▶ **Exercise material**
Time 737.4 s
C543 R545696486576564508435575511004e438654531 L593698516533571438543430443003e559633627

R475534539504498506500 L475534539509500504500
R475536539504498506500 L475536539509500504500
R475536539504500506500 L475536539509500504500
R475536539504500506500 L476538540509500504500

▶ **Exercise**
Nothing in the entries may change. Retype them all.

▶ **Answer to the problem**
Time 737.4 s
C543 R545696486576564508435575511004e438654531 L593698516533571438543430443003e559633627

R475534539504498506500 L475534539509500504500
R475536539504498506500 L475536539509500504500
R475536539504500506500 L475536539509500504500
R475536539504500506500 L476538540509500504500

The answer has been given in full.